西麻布の秋田料理店で文太さんに頭下げられた...中畑清と大きな声のおしゃべりに恐縮

   私生活では66年に9歳年下の文子夫人と結婚し、1男2女に恵まれた。子煩悩な親だったが、長男が31歳の時、踏切事故で亡くなった後は1年も話ができなくなったという。そして膀胱がんが発症し、その時は切らずに治したが、2年前には転移が見つかった。だが、このことは文子夫人の判断で本人には知らせなかったそうだ。

   私が菅原文太を見かけたのは3、4年前、西麻布の秋田料理の店だった。たしか中畑清と一緒だったと記憶している。髪は白くなってはいたが豊かで、背筋のピンとした後ろ姿はやはり格好良かった。店を出て行くとき、大きな声で話していたことを気にかけたのだろう、われわれの席に向かって少し頭を下げて出ていった。

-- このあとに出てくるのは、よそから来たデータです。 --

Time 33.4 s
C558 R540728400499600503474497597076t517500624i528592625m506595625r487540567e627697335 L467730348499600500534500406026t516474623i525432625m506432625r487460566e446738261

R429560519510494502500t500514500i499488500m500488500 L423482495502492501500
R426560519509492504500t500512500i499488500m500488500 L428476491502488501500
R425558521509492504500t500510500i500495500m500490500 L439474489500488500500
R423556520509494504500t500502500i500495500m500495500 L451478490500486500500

   週刊文春によると、死ぬ10日前、病室で健さんの悲報を聞くとこういったという。<「健さん、東映、映画のことは自分で書きます」>

   今夜は文太の「現代やくざ 人斬り与太」(深作欣二監督)でも借りて見よう。

自民党300議席の圧勝だって...しらけた無党派層の棄権でいよいよ優勢

   さっぱり盛り上がらない総選挙だが、この有権者の無関心が安倍自民党にとっては追い風になるという予測が新聞各紙の調査で出ている。困ったものだ。<14日投開票の衆院選について、朝日新聞社は2、3の両日、約6万人の有権者を対象に電話調査を実施し、全国の取材網の情報も加えて選挙戦序盤の情勢を探った。現時点では(1)自民は単独で300議席を超える勢いで、公明とあわせて定数の3分の2(317議席)を上回る可能性がある(2)民主は公示前の62議席から上積みするものの、伸び悩み、100議席には届かない公算が大きい(3)維新は公示前の42議席から後退、次世代も公示前の19議席から1ケタになりそう(4)共産は公示前の8議席から倍近く増える見通し――であることが分かった>(朝日新聞12月4日付)

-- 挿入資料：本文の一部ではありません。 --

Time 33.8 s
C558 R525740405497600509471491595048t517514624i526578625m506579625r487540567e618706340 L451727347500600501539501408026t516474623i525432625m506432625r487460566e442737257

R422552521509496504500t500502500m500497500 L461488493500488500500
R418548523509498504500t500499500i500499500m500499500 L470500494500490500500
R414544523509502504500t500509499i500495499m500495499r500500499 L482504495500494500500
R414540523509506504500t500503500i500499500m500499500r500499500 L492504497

   週刊文春の「295選挙区全予測」でも似たような結果が出ている。久保田正志政治広報システム研究所代表と取材班が調べたそうだが、まず投票率を戦後最低だった2年前の衆院選の59.3%よりも少ない55%に設定したそうだ。したがって、無党派層は選挙に行かないことになり、組織や地方議員、強い後援会を持っている党しか生き残ることができない。その結果がこうである。

   自民党296議席(現有295)、民主党81議席(60)、維新の党29議席(42)、公明党34議席(31)、次世代の党6議席(19)、共産党17議席(8)となり、自公あわせて330議席となり、依然として3分の2を超える大勢力は温存されたままになるというのである。困ったものだ。

自民・公明で3分の2超!「白紙委任」されたと一気に憲法改正

   安倍首相のいうように、「アベノミクスの成果に対してイエスノーか」というのが今回の選挙の争点であるのなら、『週刊現代』の巻頭特集は「ノー」を突きつけている。専門家50人に、アベノミクスをこのまま続けた場合、1年後にはこうなると予測させているが、1年後の日本経済がいい方向へ向かうと見ている人はほとんどいない。

   先日、米格付け会社ムーディーズ・インベスターズ・サービスが日本国債の格付けを「Aa3」から「A1」に1段階引き下げた。21段階ある格付けの上から5番目である。<消費税率の再引き上げの延期などで、財政赤字の削減目標が達成できるかどうか、「不確実性が高まった」とした>(朝日新聞12月2日付)

   10月の勤労統計によると、労働者の実質賃金は1年4か月連続で減り続けている。アベノミクスは確実に破綻しつつあるのだ。

   では、週刊現代に回答したなかで、数少ない「イエス」といっているものを紹介しよう。「年金制度とNISA(少額投資非課税制度)が充実する」(大江英樹 オフィス・リベルタス代表)、「4月に株価が落ち込むが、その後反発する」(窪田真之 楽天証券経済研究所チーフ・ストラテジスト)、「歳出削減、社会保障改革が本格化する元年」(小林喜光 三菱ケミカルHD社長)、「緩やかながら着実な成長が持続する」(榊原定征 東レ会長、経団連会長)、「1000億円超の大型不動産取引が活発化」(関大介 アイビー総研代表)、「夏頃に政府がデフレ脱却宣言」(中野晴啓 セゾン投信代表)、「日本経済は2%前後のプラス成長を達成」(野間口毅 大和証券株式ストラテジスト)、「インフラ投資ブームで福祉施設が充実化」(藤根靖晃 ティー・アイ・ダヴリュ代表)、「日経平均が2万5000円に迫る」(武者陵司 武者リサーチ代表)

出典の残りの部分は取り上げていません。